Study materials emphasized that participation should not be a reason for patients to change their activity level. Influence of social desirability was avoided by postal delivery and pseudonymization of questionnaires. Yet, for some patients, study involvement may have been stimulating to be more active. Receiving information or answering questionnaires about PA and wearing an accelerometer can increase motivation and actual activity in cancer patients [31, 38]. Hence, study participation would have served as an intervention itself. This is likely as some patients declared interest in purchasing their own activity monitor. Independent of study involvement, activity may also have been promoted by professionals, or by the illness being a motivator for lifestyle changes. These factors may have contributed to the high PA levels observed.

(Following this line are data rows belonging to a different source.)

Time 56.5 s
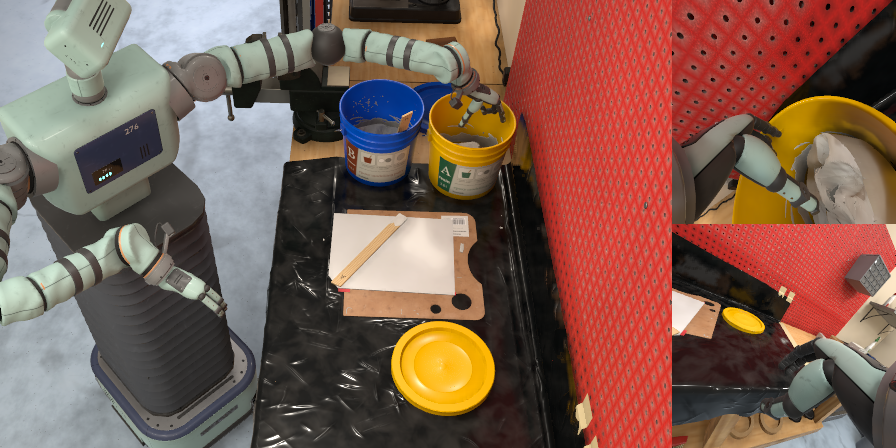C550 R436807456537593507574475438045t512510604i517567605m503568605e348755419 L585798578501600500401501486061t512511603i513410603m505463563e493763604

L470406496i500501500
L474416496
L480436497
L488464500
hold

For research on PA in breast cancer, accelerometers are recommendable. As they spare patients the need for recall and protocolling, they facilitate continuous monitoring for long periods. Deviations between device-based assessment and self-report must be considered when interpreting research findings. It is important to note that both assessments carry valid information. Perceived PA may be more important when researching psychological factors such as self-efficacy, while the device-measured amount of PA is preferential when analyzing physical aspects. The nature of the difference itself should also be examined, e.g. to improve accuracy of self-reports and to understand what role the perception of one’s PA plays when self-efficacy and coping with cancer are discussed. Better agreement with device-measured data for our questionnaire compared to a common 4-item questionnaire [58] implies that more elaborate surveys can enhance self-report accuracy. As for trajectories of PA, future studies with larger samples and continuous assessment should specify how long the decline continues after the start of treatment and when recovery begins. Linking these changes to external circumstances may help to identify causes and tailor appropriate interventions to enhance PA and/or avoid its decline.

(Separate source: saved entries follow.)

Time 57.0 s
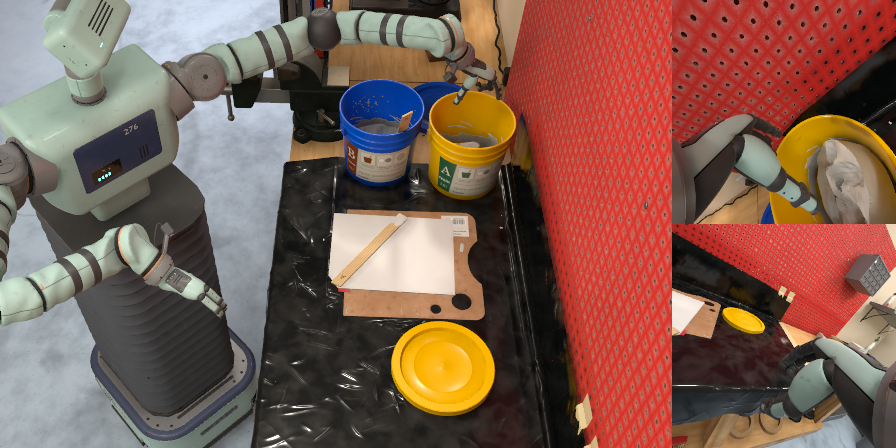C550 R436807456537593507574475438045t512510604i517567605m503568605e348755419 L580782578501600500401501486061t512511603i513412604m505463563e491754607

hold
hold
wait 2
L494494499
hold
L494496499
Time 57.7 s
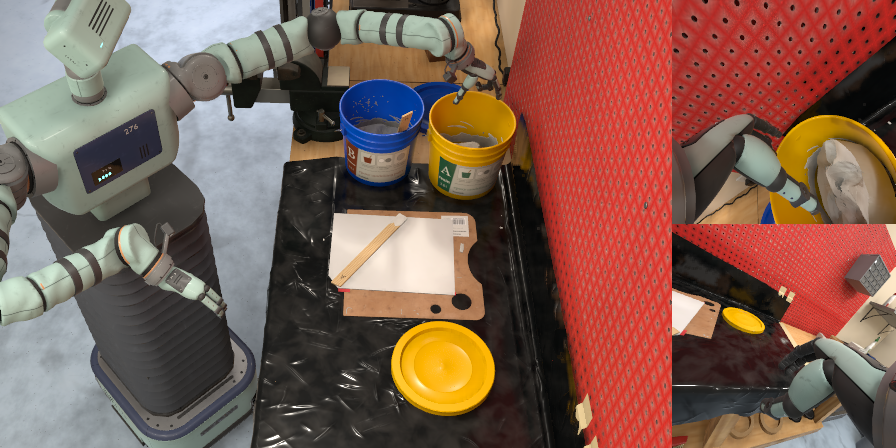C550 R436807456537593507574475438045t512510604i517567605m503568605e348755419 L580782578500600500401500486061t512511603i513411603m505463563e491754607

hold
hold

Results imply that practitioners can use both questionnaire and accelerometer data to estimate whether breast cancer patients meet activity recommendations, address the topic and make suggestions about change. Using steps as a unit in communication has advantages as they are less abstract that energy expenditure and easier to log with consumer-grade trackers that activity time, which the Garmin® Vivofit 3 may measure less precisely. Clinicians should also consider differences between device-measured and self-report PA data. High average PA levels with large interindividual differences prove that it is generally possible to stay active during primary treatment, a piece of information that may motivate patients to do so, but individual assessment and recommendations are necessary. Interventions should consider that the PA decline is an ongoing process throughout primary therapy that may be slowed down or avoided, instead of a rapid decay after diagnosis that has to be reversed. Participants’ interest in the accelerometer matches findings in intervention studies [38, 49], showing they are a useful tool to promote PA. As NAC patients, like AC patients, report lower PA under chemotherapy, both may need support for PA maintenance [2].

To our knowledge, this is the first prospective study to repeatedly assess PA both via devices and self-report during the first six months of primary treatment for early breast cancer. Our findings on concordance between assessments and on activity patterns may help when interpreting results in PA research and tailoring interventions to support PA in breast cancer.